WINNIPEG — A movement is calling for the cancellation of all Canada Day celebrations in the wake of the discoveries of unmarked graves at former residential school sites.
Gerry Shingoose, a residential school survivor, took to Twitter to call out the celebrations earlier in June.
“I’m asking that you wake up,” Shingoose, who was wearing a shirt reading ‘CancelCanadaDay,’ said in a video posted to social media.
“I’m going to be wearing it on Canada Day. It’s Cancel Canada (Day) and no pride in genocide.”
Cities in New Brunswick have cancelled plans and earlier this month Victoria did the same.
In Manitoba, the Shamattawa First Nation is going one step further.
“I don’t think this year is a year to celebrate,” said Shamattawa Chief Eric Redhead.
Redhead said his community will not celebrate Canada Day, as a way to honour the children who never made it home from the residential schools. All Canadian flags in the community have been taken down.

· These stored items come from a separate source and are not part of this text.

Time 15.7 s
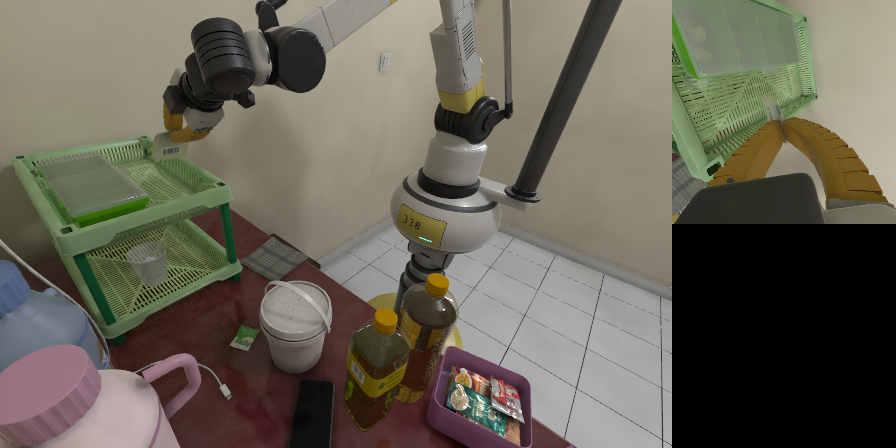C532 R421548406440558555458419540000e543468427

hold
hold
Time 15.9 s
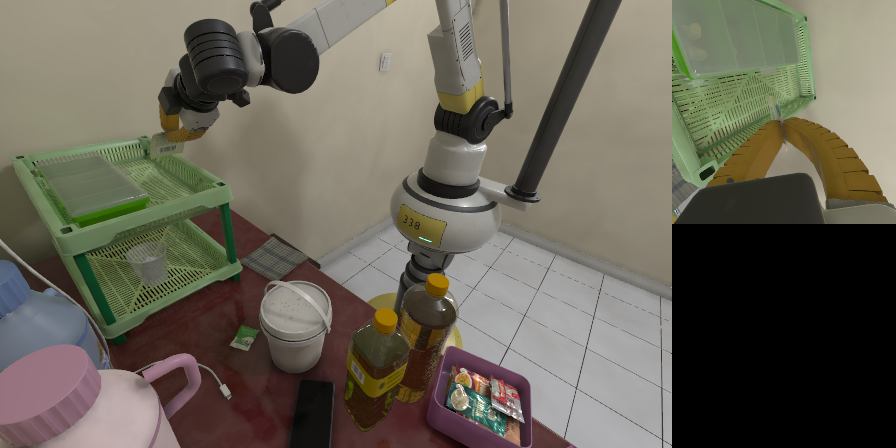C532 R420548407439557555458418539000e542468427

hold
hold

“Those flags that we’ve taken down will not go back up as long as I’m Chief—until the government recognizes the residential school system as an act of genocide.”
Prime Minister Justin Trudeau spoke about Canada Day Friday.

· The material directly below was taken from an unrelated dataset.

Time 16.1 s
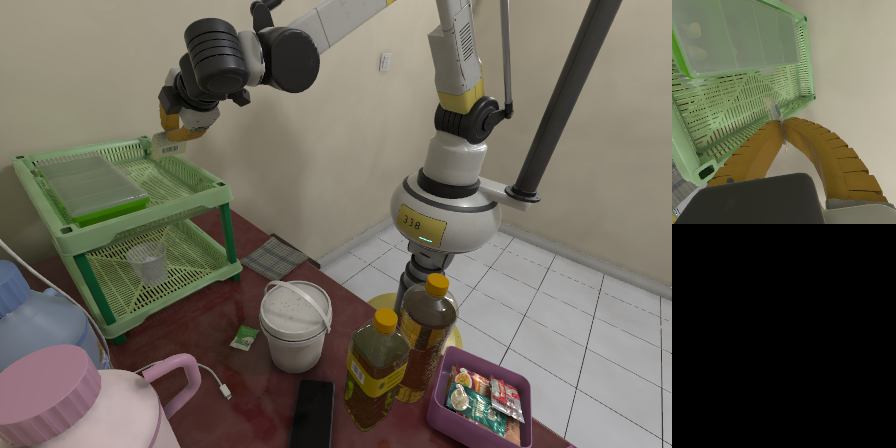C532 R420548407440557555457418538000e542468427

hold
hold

“I think all of us need to aspire and work hard to get to the point where everyone across this country will be able to celebrate fully,” said Trudeau.
Premier Brian Pallister said people should dedicate themselves to reconciliation, but not by stopping Canada Day festivities.
“I don’t think denying Canada Day celebrations is a respectful way for us to move forward,” Pallister said. “I think we should celebrate our country but celebrate it with its warts too.”
Winnipeg Mayor Brian Bowman said he will celebrate Canada Day with his family, but not without reflection.
“I’ll also be taking a moment to pause and reflect on how we can strengthen our community and live up to those ideals that we all hold dear,” said Bowman.